2. Integrated Financial System
The objective is to reintegrate the financial sector with the real economy. To make it happen, it is important to move towards equity-based financing (risk and profit-sharing) and establishing the government as the sole money-creating authority. As a result, what is to be achieved eventually is elimination of financial fraud and high debt components in aggregate finance.
3. Equitable Distribution
The objective is to eliminate intra-ethnic and spatial inequalities. To realize achieving that objective, it is pertinent to implement a progressive tax system and enhance the role and penetration of ‘Third Sector’, i.e. Waqf and Zakat institutions. Through committed, sustained and institutionalized efforts, it is possible to achieve zero extreme poverty and ‘dignified living’ for all citizens. This will help in achieving the often cherished goal of need fulfilment in Islamic economics discourse.
4. Resilient Environment
In this dimension, the objective is to overcome the reliance on fossil fuels and halting habitat destruction. It rests on internalizing environmental costs where economic agents view the environment as sacred and willingly incur higher costs for greener trade-offs. Concrete and time-bound targets are important, such as reducing Greenhouse Gases (GHG) by 25%-40% through green quotas and restoration.
5. Just Governance
In this aspect, the objective is to eradicate systemic corruption and race-based politics. It depends on transitioning to value-based politics supported by full transparency and technological accountability.

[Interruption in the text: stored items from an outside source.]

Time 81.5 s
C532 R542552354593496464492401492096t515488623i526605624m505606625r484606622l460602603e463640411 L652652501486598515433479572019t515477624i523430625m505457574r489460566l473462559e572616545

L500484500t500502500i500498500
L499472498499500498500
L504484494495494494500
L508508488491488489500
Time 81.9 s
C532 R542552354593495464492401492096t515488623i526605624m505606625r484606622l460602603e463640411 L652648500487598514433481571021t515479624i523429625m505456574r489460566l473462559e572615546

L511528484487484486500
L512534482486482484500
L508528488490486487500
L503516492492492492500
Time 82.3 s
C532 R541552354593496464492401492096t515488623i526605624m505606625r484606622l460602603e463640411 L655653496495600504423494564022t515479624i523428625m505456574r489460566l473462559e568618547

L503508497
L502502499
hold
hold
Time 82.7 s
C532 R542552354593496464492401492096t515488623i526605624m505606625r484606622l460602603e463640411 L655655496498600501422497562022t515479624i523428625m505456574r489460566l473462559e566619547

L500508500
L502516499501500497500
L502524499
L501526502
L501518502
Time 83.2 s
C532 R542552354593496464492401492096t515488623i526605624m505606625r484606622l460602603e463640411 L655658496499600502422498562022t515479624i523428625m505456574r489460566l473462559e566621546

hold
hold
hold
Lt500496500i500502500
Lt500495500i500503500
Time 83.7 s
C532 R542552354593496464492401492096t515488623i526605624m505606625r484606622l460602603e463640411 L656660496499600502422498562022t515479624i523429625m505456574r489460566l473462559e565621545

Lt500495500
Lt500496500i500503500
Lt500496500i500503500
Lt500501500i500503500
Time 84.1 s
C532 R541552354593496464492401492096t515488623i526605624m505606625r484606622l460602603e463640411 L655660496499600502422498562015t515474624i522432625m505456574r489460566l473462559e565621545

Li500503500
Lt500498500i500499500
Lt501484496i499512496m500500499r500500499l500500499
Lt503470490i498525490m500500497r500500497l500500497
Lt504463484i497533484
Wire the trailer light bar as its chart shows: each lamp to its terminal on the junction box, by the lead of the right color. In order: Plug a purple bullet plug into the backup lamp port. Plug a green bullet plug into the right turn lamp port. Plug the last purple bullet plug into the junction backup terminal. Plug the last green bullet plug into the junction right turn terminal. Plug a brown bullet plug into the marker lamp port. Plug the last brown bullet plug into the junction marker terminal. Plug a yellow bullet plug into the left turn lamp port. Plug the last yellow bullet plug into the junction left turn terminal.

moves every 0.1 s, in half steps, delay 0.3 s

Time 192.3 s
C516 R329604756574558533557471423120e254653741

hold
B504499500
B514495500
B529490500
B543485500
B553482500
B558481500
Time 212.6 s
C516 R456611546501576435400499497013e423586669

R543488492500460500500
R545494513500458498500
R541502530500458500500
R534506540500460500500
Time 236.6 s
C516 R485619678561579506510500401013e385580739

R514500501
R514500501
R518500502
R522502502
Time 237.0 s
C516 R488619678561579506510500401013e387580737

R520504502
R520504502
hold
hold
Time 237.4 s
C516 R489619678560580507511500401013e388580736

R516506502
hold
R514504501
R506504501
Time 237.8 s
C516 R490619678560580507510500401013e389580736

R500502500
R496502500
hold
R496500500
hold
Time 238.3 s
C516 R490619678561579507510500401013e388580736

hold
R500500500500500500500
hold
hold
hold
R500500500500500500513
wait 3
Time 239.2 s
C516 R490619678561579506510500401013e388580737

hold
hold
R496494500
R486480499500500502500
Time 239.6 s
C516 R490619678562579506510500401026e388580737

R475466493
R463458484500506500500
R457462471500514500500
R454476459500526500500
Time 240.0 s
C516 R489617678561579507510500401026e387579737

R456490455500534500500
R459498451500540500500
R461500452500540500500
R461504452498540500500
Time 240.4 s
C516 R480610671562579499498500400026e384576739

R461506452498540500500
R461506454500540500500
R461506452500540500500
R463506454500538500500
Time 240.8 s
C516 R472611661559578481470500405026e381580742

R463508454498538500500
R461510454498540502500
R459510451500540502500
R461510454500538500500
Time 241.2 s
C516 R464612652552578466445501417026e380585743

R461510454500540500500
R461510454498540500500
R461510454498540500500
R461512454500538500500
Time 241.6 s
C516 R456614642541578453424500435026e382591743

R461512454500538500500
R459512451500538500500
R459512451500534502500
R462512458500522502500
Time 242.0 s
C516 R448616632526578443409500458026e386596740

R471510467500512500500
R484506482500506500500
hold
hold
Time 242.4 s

Alternative Scenarios: The Risks of Inaction
The symposium warned against ‘Less Preferred Alternatives’ through the lens of Ifrat & Tafrit (Extremes) manifested in:
- Liberal Markets: Entrenched corporatization, extreme wealth concentration, and crony capitalism.
- Authoritarian State: A totalitarian regime that restricts freedoms to serve a small clique.
- Doting Government: A pseudo-welfare state that creates overreliance on social insurance and destroys the work ethic.
- Doing Nothing: Persistence of ethnic divisions leading to social unrest and regional obsolescence.
Implementation Strategy: Back-casting and Road-mapping
The transition to Vision 2077 is not viewed as a linear progression but as a ‘Back-casting’ exercise—defining the ideal 2077 state and working backward to the present.
| Phase | Timeline | Key Strategic Actions |
| Foundation | 2023–2029 | Overcoming neoclassical challenges; initiating the IIUM School of Economics; adopting new social narratives. |
| Transition | 2030–2050 | Internalizing Islamic values and frameworks; economic agents begin causing systemic change. |
| Realization | 2051–2077 | Full integration of Islamic value systems with social values; achieving socioeconomic justice. |
Conclusion
Vision 2077 is an ambitious intellectual project that successfully identifies the ontological and epistemological shortcomings of modern economic policy. By utilizing Futures Thinking, it avoids the trap of forecasting the past and instead empowers policymakers to design a future rooted in the Maqasid al-Shariah (objectives of Islamic law). However, the path forward requires significant institutional buy-in. The symposium outlined several immediate next steps:
- Engaging external stakeholders, including government ministers and policymakers.
- Collaborating with global partners like the Maqasid Institute (USA) for deeper financial perspectives.
- Developing formal position papers and a comprehensive roadmap.
The ultimate success of Vision 2077 depends on its ability to move from an academic ‘Educational Curriculum Development Strategy’ into a functional national policy framework that can withstand the push-pull factors of a globalized economy.